Thursday, 3 November 2016

UZ FINES DOMBO

The University of Zimbabwe (UZ) has fined graduand Tonderai Dombo $50 after the institution’s disciplinary committee found him guilty of breaching rules of students’ conduct following his protest in front of President Robert Mugabe during a graduation ceremony in September.

Four other graduands — Thembinkosi Rushwaya, Alexander Mukamba, Tinotenda Mhungu and Hlalanilathi Khosa — were ,however, cleared by the committee.
The five — facing charges of violating rules of students’ conduct and discipline, commonly referred to as Ordinance 30 — were represented by Zimbabwe Lawyers for Human Rights attorneys Denford Halimani, Jeremiah Bamu and Dorcas Chitiyo.

Dombo pulled a shocker after he demonstrated against the unemployment situation in the country while Mugabe was conferring degrees at the university.
He stood up and waved an A4-sized placard inscribed “graduates today, rovha Mangwana (loafer tomorrow)”, as Mugabe watched from the high table.

Dombo was then hurriedly escorted outside the venue and detained by alleged State security agents.

Zimbabwe has an estimated unemployment rate of over 90 percent, with government failing to deliver the promised 2, 2 million jobs. Halimani told the Daily News that they were now awaiting a response from UZ vice chancellor Levi Nyagura on the matter.

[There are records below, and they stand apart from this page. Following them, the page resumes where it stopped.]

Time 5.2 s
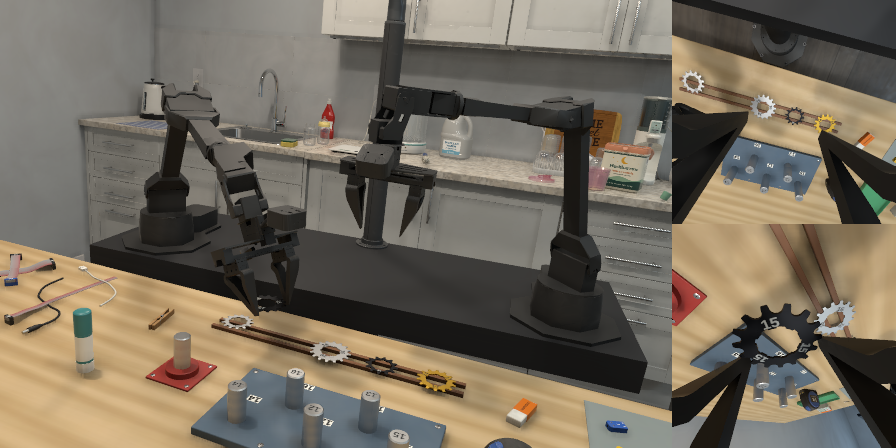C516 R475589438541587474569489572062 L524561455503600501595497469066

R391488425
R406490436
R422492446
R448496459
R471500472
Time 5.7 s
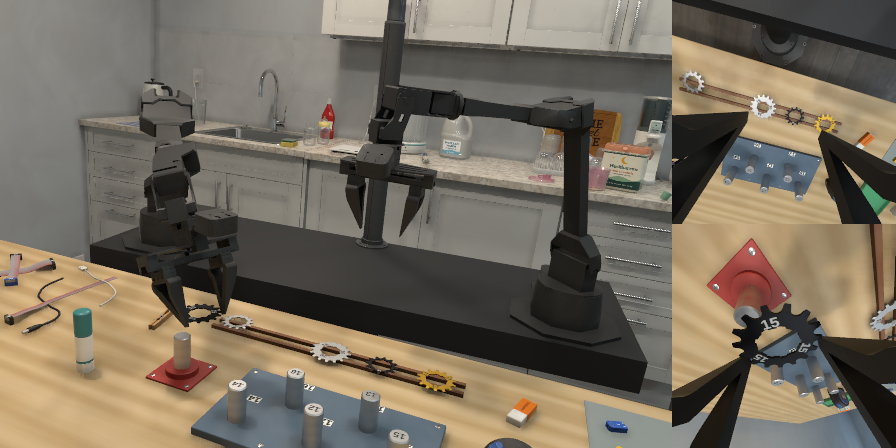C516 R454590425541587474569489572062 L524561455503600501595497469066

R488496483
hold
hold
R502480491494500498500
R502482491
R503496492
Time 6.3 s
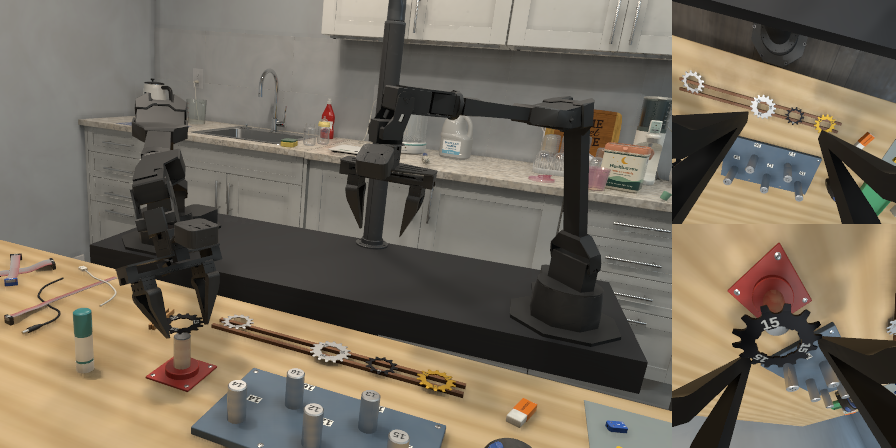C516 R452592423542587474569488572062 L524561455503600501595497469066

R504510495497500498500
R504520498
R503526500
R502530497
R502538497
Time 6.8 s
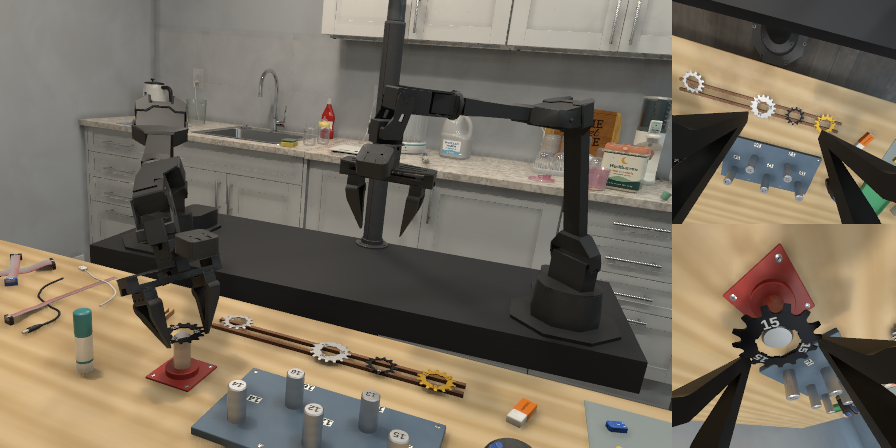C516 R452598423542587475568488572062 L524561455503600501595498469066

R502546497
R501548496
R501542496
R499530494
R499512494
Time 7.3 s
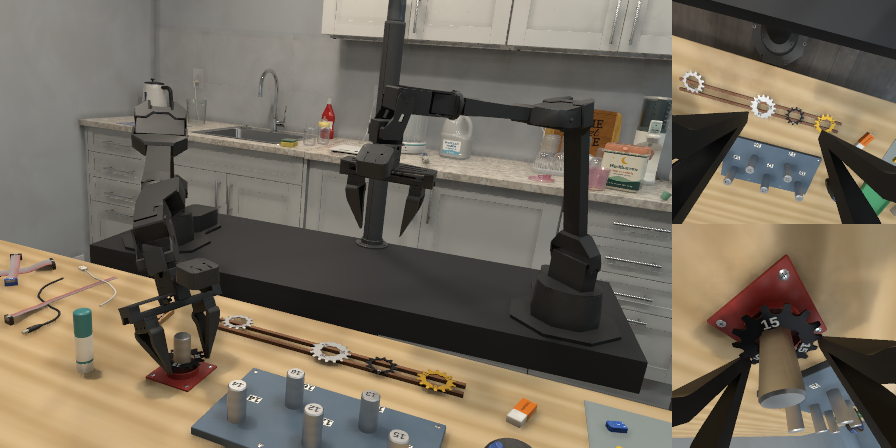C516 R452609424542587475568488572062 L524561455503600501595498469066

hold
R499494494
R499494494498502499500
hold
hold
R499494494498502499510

“The disciplinary committee recommended a $50 fine and a final warning for Dombo. We will wait to see if the vice chancellor will confirm or change that. In Rushwaya’s case, the committee agreed that he was no longer a student so they could deliberate on it . . . the others were acquitted,” Halamani said.

“The committee also agreed to let Dombo carry on with his postgraduate studies for an Honours degree in War and Strategic Studies,” he said, adding that the issue of the graduands’ certificates had not been deliberated on.

Meanwhile, the UZ has allowed unregistered students to sit for their final examinations, despite not having paid fees. This comes amid escalating economic hardships that have seen thousands of students deferring their studies and hundreds more dropping out.
In recent years, the country’s top university was only allowing students who would have paid 60 percent of their fees to sit for final exams.

“The vice-chancellor has directed that all unregistered students who have been attending lectures and have fulfilled all the coursework requirements as determined by the respective departments will be permitted to sit for the end of semester examinations commencing on November 16, 2016,” the university said in a statement.

“You are required to pay a minimum of $20 and register by November 4, 2016.”
However, the university said it will withhold the results of students until they pay their full fees. The move received mixed reactions, with UZ Student Representative Council vice president Zivai Mhetu saying although the institution had shown compassion, authorities should go beyond that.

“Unfortunately, these students won’t be able to access their results meaning they can’t go to the next level and ultimately that is the end to their academic career. That’s why we are advocating for learn first and pay later policy,” he said.

The development at UZ comes as students at State institutions, namely Midlands State University (MSU) have engaged in demonstrations against late registration penalties.
MSU students pay between $600 and $1 600 per semester for both undergraduate and post-graduate degree programmes.        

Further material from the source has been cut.